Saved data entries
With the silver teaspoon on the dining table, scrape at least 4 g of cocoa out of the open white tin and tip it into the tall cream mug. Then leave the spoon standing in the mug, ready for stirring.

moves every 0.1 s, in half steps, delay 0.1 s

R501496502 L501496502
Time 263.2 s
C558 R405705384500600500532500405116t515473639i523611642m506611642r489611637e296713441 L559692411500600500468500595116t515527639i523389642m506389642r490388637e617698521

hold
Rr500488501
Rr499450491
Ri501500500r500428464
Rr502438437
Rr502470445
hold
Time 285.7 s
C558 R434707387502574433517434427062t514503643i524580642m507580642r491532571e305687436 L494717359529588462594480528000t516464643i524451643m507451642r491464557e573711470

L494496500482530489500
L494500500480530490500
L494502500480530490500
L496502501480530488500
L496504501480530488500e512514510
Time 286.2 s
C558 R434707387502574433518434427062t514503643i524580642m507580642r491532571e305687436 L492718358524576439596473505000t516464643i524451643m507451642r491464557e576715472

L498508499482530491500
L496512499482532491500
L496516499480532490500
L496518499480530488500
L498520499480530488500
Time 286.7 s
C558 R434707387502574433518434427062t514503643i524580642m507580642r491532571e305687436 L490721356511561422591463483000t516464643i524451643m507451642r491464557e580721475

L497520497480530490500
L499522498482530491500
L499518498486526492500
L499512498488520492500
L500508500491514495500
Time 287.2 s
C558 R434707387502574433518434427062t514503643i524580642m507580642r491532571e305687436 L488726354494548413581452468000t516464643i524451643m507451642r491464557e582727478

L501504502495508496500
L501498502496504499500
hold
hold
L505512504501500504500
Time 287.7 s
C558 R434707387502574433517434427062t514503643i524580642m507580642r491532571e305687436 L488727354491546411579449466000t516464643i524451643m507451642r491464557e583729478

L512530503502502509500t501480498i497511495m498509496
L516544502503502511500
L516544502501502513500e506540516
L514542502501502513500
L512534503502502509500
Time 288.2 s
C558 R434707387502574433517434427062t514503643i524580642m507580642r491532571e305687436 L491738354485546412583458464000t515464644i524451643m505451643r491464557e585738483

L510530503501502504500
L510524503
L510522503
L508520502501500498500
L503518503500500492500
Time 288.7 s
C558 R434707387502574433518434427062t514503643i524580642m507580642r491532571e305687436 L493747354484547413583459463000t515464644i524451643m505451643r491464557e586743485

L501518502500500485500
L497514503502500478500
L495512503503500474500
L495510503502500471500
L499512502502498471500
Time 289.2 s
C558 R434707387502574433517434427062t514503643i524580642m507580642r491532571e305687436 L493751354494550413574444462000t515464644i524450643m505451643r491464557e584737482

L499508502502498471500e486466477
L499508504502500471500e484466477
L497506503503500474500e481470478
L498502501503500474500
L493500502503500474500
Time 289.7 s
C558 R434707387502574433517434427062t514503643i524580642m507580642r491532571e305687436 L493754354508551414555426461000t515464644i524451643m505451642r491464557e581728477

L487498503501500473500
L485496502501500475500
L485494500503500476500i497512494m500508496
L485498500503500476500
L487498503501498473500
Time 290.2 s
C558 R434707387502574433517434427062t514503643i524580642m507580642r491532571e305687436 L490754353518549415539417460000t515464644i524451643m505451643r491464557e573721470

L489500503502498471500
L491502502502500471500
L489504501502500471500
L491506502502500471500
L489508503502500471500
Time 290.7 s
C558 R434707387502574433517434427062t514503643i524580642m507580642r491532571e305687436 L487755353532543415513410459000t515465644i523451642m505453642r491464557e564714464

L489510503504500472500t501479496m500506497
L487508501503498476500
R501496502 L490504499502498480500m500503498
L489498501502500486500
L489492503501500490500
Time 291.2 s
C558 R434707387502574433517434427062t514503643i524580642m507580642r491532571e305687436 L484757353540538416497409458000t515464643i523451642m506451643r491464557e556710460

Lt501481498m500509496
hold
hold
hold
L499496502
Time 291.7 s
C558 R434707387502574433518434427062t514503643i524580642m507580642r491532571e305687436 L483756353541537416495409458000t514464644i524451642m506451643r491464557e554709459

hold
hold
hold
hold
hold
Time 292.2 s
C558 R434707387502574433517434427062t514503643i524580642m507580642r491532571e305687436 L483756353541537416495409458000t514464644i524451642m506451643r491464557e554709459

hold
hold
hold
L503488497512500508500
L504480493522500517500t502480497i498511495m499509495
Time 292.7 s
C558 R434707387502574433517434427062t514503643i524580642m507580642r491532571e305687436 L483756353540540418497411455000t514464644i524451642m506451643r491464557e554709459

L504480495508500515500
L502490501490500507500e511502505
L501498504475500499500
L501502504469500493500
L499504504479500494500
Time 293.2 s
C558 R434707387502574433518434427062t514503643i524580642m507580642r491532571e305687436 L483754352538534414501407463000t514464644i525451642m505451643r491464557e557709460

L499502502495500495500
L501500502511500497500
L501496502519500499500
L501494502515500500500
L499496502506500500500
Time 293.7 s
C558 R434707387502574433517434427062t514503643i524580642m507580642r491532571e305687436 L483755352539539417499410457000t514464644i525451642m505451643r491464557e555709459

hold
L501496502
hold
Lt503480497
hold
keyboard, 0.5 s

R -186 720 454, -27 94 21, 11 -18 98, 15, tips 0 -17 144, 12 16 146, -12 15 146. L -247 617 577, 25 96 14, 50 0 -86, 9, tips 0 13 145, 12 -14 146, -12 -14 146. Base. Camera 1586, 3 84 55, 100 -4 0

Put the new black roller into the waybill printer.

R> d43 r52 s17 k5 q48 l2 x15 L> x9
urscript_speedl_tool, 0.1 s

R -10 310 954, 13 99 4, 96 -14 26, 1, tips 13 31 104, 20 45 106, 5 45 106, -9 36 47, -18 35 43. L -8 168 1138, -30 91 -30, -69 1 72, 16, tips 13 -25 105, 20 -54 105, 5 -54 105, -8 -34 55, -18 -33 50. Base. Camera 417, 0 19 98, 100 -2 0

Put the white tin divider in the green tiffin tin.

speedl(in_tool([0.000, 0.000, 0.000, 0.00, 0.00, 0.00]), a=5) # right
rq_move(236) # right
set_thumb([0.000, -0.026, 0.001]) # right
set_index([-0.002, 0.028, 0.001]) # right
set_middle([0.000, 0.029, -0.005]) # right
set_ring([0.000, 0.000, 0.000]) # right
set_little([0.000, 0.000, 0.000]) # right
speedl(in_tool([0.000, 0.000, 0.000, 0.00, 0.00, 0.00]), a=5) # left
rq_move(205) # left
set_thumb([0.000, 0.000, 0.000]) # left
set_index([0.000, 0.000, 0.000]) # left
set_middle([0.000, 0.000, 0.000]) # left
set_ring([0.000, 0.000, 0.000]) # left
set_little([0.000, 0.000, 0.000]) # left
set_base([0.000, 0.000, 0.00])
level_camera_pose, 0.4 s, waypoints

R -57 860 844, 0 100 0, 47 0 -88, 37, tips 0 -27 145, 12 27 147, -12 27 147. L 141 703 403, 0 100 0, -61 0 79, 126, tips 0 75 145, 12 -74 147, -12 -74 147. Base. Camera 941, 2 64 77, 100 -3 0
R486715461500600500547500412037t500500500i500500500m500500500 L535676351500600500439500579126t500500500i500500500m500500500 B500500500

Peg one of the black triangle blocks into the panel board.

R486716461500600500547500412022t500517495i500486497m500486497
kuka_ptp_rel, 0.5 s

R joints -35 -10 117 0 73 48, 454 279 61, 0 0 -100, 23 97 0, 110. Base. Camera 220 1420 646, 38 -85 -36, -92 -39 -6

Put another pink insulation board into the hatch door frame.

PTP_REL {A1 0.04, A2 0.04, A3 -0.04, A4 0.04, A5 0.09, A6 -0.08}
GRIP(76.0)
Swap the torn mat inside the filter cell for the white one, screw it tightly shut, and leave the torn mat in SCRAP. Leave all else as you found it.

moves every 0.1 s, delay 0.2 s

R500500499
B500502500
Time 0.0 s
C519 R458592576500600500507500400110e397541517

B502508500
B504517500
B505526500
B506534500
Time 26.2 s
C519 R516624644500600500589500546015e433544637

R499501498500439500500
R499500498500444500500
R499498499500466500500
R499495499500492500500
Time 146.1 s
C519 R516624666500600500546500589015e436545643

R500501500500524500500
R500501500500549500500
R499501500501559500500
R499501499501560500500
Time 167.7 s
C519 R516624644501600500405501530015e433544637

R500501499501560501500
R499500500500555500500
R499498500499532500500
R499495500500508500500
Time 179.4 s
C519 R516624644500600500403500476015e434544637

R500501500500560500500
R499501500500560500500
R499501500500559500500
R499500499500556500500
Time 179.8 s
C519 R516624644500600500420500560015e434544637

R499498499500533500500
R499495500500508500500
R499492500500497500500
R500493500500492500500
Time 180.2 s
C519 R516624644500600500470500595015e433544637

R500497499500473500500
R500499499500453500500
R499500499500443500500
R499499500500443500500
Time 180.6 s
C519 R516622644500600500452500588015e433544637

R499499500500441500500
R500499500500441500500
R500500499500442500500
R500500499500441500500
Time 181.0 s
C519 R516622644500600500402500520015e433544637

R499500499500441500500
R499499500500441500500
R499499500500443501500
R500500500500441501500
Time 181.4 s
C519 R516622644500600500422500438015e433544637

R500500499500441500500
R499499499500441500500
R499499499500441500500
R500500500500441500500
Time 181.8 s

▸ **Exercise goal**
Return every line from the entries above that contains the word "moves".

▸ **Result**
moves every 0.1 s, in half steps, delay 0.1 s
moves every 0.1 s, delay 0.2 s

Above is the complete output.